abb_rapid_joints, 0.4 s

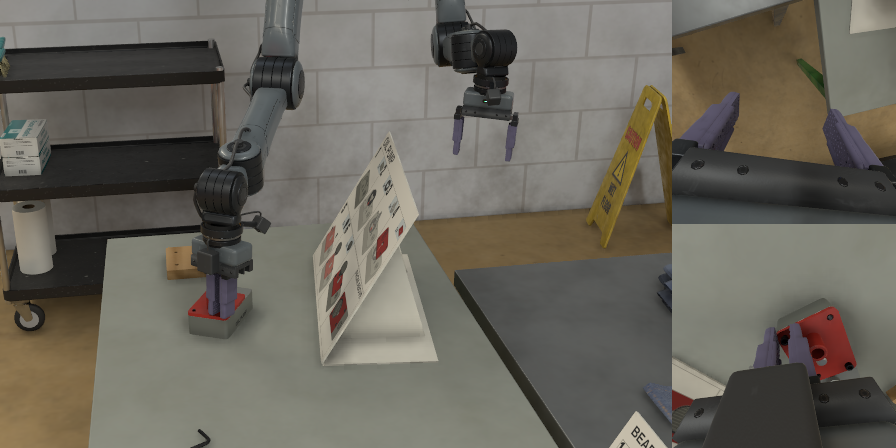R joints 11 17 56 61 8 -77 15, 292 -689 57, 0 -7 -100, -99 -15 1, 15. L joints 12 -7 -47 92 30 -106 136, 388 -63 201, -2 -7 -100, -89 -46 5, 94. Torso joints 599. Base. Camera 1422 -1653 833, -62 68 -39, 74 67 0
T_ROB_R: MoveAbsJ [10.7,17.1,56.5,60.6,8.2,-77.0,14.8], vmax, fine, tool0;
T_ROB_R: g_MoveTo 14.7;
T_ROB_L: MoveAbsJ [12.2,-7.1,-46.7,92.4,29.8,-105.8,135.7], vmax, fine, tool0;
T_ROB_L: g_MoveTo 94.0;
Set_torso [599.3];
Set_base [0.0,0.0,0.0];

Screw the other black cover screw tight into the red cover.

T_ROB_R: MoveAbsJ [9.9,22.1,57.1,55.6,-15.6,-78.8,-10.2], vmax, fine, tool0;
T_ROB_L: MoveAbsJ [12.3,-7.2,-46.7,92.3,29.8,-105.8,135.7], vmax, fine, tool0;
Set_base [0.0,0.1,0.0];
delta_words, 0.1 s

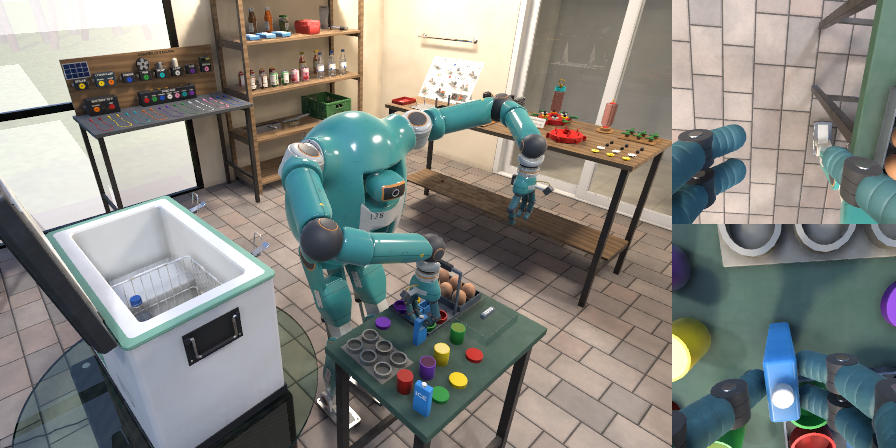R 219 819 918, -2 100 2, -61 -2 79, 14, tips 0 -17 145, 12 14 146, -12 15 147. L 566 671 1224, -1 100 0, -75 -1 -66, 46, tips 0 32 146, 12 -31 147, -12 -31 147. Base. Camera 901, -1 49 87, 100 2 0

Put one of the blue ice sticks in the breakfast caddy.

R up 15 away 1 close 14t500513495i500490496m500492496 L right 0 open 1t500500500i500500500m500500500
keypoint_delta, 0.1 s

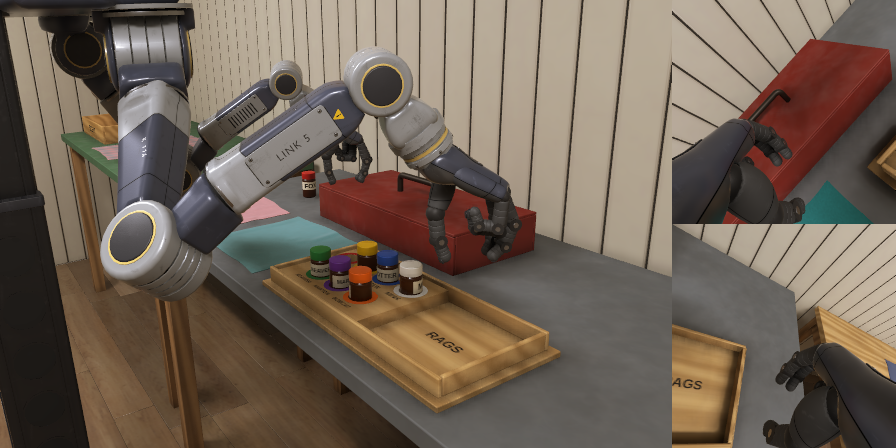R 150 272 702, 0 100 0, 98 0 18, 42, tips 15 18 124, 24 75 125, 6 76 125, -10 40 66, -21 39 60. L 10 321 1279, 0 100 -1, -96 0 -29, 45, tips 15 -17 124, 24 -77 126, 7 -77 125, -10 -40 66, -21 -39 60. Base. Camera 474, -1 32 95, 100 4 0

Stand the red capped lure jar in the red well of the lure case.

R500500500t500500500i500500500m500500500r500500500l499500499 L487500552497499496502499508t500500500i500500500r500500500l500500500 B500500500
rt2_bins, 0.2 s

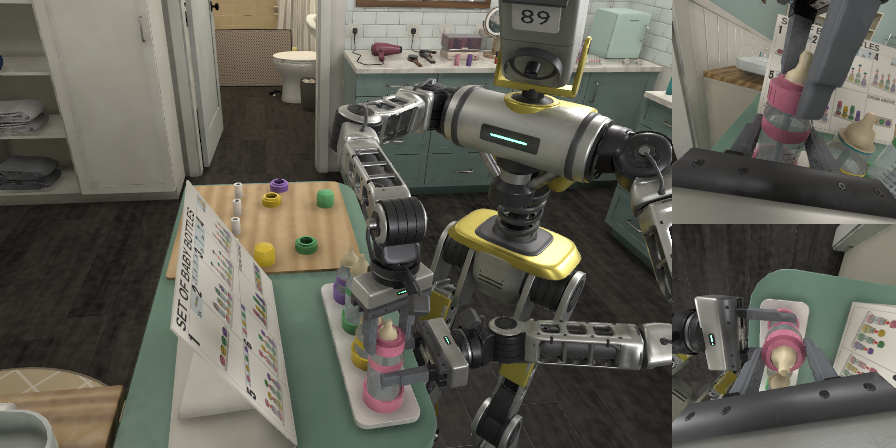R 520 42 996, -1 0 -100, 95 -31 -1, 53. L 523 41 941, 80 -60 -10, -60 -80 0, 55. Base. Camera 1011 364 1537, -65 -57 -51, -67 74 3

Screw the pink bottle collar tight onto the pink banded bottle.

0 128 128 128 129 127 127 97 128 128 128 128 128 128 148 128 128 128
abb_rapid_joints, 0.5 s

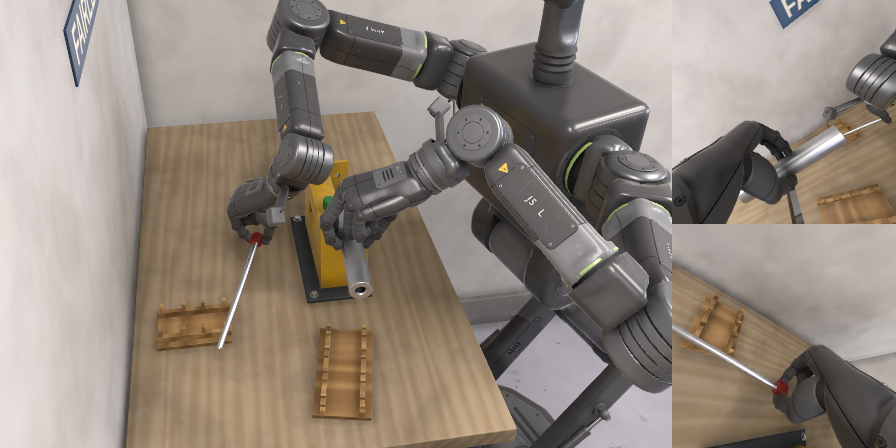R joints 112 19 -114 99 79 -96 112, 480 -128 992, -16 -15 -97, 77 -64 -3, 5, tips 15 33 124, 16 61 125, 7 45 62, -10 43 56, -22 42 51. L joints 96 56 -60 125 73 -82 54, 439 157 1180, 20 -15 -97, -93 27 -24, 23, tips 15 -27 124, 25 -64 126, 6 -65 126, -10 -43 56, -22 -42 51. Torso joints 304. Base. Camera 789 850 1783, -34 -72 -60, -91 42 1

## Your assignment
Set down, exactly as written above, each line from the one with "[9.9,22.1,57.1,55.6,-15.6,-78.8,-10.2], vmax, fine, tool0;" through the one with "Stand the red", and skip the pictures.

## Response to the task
T_ROB_R: MoveAbsJ [9.9,22.1,57.1,55.6,-15.6,-78.8,-10.2], vmax, fine, tool0;
T_ROB_L: MoveAbsJ [12.3,-7.2,-46.7,92.3,29.8,-105.8,135.7], vmax, fine, tool0;
Set_base [0.0,0.1,0.0];
delta_words, 0.1 s

R 219 819 918, -2 100 2, -61 -2 79, 14, tips 0 -17 145, 12 14 146, -12 15 147. L 566 671 1224, -1 100 0, -75 -1 -66, 46, tips 0 32 146, 12 -31 147, -12 -31 147. Base. Camera 901, -1 49 87, 100 2 0

Put one of the blue ice sticks in the breakfast caddy.

R up 15 away 1 close 14t500513495i500490496m500492496 L right 0 open 1t500500500i500500500m500500500
keypoint_delta, 0.1 s

R 150 272 702, 0 100 0, 98 0 18, 42, tips 15 18 124, 24 75 125, 6 76 125, -10 40 66, -21 39 60. L 10 321 1279, 0 100 -1, -96 0 -29, 45, tips 15 -17 124, 24 -77 126, 7 -77 125, -10 -40 66, -21 -39 60. Base. Camera 474, -1 32 95, 100 4 0

Stand the red capped lure jar in the red well of the lure case.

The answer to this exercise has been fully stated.